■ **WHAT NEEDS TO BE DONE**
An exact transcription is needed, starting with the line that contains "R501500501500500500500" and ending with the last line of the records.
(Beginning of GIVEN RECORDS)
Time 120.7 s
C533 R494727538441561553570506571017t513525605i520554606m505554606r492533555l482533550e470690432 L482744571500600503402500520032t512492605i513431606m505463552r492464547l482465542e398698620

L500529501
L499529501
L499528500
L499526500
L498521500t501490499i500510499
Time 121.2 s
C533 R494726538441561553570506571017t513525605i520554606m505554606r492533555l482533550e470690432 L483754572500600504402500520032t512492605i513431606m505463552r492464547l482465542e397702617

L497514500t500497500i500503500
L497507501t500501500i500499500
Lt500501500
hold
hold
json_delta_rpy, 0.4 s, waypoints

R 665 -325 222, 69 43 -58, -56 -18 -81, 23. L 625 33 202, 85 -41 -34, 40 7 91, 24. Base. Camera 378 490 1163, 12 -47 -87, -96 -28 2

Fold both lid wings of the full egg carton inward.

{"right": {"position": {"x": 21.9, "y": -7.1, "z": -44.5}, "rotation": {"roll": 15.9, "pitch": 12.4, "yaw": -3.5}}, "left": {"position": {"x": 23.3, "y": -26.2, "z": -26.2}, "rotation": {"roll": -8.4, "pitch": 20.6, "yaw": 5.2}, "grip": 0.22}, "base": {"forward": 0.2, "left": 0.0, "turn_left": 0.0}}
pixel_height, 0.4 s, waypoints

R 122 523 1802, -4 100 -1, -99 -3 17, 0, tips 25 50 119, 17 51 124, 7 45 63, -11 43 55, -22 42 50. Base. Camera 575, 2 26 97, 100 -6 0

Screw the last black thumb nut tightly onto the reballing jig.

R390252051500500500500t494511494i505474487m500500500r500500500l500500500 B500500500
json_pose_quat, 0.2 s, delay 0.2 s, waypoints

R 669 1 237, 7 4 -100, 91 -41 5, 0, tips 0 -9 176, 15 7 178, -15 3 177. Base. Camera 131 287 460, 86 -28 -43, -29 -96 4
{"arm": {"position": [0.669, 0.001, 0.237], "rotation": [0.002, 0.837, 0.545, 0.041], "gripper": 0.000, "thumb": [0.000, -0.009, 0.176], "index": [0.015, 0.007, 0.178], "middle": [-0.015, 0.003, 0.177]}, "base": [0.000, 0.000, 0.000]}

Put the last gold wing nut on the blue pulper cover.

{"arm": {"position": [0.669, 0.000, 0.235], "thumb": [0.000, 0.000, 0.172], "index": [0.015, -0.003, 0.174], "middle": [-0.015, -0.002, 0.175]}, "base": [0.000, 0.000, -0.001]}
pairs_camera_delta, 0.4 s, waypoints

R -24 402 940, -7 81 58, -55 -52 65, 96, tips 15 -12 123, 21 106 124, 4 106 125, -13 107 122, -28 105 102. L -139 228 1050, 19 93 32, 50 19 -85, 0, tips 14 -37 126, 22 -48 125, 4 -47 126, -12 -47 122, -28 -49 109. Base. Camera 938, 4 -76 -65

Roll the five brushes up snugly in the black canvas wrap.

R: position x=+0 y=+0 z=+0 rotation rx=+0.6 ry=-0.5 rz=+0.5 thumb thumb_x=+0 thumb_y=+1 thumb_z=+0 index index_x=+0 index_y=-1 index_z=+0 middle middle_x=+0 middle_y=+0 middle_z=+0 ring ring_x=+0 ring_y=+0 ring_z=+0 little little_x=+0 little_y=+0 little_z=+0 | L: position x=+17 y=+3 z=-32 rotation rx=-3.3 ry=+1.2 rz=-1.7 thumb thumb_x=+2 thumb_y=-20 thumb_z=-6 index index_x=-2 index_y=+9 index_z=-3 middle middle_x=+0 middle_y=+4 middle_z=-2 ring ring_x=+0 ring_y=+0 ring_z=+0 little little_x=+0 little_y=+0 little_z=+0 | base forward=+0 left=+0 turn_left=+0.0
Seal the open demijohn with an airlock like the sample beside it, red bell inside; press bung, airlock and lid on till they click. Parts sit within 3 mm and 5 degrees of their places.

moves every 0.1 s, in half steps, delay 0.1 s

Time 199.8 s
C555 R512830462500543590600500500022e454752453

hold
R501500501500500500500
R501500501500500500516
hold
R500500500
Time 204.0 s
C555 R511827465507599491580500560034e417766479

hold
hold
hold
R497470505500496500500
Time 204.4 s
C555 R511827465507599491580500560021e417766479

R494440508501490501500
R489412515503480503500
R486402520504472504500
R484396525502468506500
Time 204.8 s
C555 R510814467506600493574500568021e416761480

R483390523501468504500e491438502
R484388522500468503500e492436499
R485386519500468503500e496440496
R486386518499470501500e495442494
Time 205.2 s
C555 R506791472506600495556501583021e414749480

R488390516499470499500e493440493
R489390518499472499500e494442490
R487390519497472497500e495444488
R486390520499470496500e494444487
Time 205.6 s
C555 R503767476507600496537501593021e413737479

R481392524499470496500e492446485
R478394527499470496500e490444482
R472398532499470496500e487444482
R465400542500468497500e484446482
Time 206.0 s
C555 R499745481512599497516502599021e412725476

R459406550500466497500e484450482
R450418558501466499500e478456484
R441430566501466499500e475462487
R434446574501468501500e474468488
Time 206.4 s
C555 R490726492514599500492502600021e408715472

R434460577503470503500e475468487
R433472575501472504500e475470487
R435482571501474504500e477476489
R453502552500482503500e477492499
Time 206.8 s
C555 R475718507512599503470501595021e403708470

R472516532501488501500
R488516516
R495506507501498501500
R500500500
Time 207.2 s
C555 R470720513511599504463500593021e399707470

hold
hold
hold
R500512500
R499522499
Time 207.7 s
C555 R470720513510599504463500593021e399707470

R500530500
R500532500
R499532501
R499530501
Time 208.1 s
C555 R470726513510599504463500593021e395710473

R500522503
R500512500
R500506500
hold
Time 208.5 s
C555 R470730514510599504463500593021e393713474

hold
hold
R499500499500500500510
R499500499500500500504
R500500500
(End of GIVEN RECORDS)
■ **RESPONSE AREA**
R501500501500500500500
R501500501500500500516
hold
R500500500
Time 204.0 s
C555 R511827465507599491580500560034e417766479

hold
hold
hold
R497470505500496500500
Time 204.4 s
C555 R511827465507599491580500560021e417766479

R494440508501490501500
R489412515503480503500
R486402520504472504500
R484396525502468506500
Time 204.8 s
C555 R510814467506600493574500568021e416761480

R483390523501468504500e491438502
R484388522500468503500e492436499
R485386519500468503500e496440496
R486386518499470501500e495442494
Time 205.2 s
C555 R506791472506600495556501583021e414749480

R488390516499470499500e493440493
R489390518499472499500e494442490
R487390519497472497500e495444488
R486390520499470496500e494444487
Time 205.6 s
C555 R503767476507600496537501593021e413737479

R481392524499470496500e492446485
R478394527499470496500e490444482
R472398532499470496500e487444482
R465400542500468497500e484446482
Time 206.0 s
C555 R499745481512599497516502599021e412725476

R459406550500466497500e484450482
R450418558501466499500e478456484
R441430566501466499500e475462487
R434446574501468501500e474468488
Time 206.4 s
C555 R490726492514599500492502600021e408715472

R434460577503470503500e475468487
R433472575501472504500e475470487
R435482571501474504500e477476489
R453502552500482503500e477492499
Time 206.8 s
C555 R475718507512599503470501595021e403708470

R472516532501488501500
R488516516
R495506507501498501500
R500500500
Time 207.2 s
C555 R470720513511599504463500593021e399707470

hold
hold
hold
R500512500
R499522499
Time 207.7 s
C555 R470720513510599504463500593021e399707470

R500530500
R500532500
R499532501
R499530501
Time 208.1 s
C555 R470726513510599504463500593021e395710473

R500522503
R500512500
R500506500
hold
Time 208.5 s
C555 R470730514510599504463500593021e393713474

hold
hold
R499500499500500500510
R499500499500500500504
R500500500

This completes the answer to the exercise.